Yüksek Lisans Tezi Görüntüleme

Student: Barış Metin TÜZÜNER
Supervisor: Dr. Öğr. Üyesi Oğuzhan ÇAKIR
Department: Elektrik-Elektronik Müh.
Institution: Fen Bilimleri Enstitüsü
University: Karadeniz Teknik Üniversitesi
Title of the Thesis: TIME DIFFERENCE OF ARRIVAL BASED TARGET POSITIONING WITH INTUITIVE OPTIMIZATION METHODS
Level: Yüksek Lisans
Acceptance Date: 17/11/2021
Number of Pages: 78
Registration Number: i3953
Summary:

      Precise location determination is possible using electromagnetic, acoustic, or seismic signals emanating from a target or source and spatially separated receivers.
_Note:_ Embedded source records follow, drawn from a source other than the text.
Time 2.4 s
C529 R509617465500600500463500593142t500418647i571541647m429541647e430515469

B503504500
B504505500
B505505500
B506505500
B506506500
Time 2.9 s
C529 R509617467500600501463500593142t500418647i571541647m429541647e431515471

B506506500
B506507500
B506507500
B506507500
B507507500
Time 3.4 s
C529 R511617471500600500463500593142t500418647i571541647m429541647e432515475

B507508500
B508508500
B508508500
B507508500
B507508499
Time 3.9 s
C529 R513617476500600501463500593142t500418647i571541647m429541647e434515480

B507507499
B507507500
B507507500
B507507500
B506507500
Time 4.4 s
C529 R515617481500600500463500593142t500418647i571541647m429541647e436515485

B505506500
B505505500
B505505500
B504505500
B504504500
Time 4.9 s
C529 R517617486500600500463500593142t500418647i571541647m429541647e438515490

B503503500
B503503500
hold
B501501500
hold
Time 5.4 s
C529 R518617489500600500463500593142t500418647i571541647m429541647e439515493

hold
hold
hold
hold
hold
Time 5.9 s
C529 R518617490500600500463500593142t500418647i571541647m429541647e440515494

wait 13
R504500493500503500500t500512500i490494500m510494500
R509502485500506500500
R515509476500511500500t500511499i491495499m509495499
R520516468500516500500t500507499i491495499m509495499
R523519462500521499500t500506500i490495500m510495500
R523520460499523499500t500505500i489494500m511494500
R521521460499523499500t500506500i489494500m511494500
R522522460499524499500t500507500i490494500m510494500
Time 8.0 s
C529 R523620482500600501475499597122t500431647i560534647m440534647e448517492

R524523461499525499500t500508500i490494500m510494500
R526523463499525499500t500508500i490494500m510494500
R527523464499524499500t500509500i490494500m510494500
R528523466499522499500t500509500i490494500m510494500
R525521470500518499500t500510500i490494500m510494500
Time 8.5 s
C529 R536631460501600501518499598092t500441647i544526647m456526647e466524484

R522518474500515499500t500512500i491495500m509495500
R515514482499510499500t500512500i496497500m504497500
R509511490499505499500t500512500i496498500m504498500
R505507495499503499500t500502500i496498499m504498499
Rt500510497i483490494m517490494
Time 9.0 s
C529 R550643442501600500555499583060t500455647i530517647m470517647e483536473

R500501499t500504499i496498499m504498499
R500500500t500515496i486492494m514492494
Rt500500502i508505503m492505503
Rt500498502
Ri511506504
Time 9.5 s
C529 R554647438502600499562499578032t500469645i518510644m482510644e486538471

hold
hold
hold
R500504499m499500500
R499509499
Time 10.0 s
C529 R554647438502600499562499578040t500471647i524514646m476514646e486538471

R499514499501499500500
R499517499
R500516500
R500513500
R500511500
When the strength of the received signal and the ambient attenuation are known, the location circles, which are the central receivers, can be defined and the target can be located at the intersection of these circles. There is no need for transmitter-receiver or receiver-receiver synchronization in position detection with received signal strength (RSS). However, the positioning accuracy of the method is not high. When there is synchronization between the target and the receivers or when the signal emitted from the source is known on the receiving side, it is possible to determine the position of the target with the arrival times. In this technique, the intersection point of the location circles with the receivers in the center gives the transmitter coordinates, as in the location determination with the ASG. The accuracy of the method is high, and it cannot be used in passive radar applications because it requires transmitter-receiver synchronization. On the other hand, target coordinates can be found passively using the time difference of arrivals (TDOA) of the emitted signal from the synchronous receivers located spatially apart from each other. In this masters thesis, the position of a fixed or moving target is passively found by using independent (spherical) and full TDOA sets based fitness functions and heuristic optimization methods. For the first time in this thesis, position detection with independent and full VZF sets was performed using krill herd optimization (KHO), and the quadratic positioning error of KHO was compared with particle swarm optimization and Cramer-Rao lower bound (CRLB). In addition, simulation studies have shown that the convergence speed of the KHO algorithm is higher than PSO, and it has been revealed that the theoretical limit (CRLB) defined for the independent TDOA set can be exceeded with KHO when the full TDOA set is used.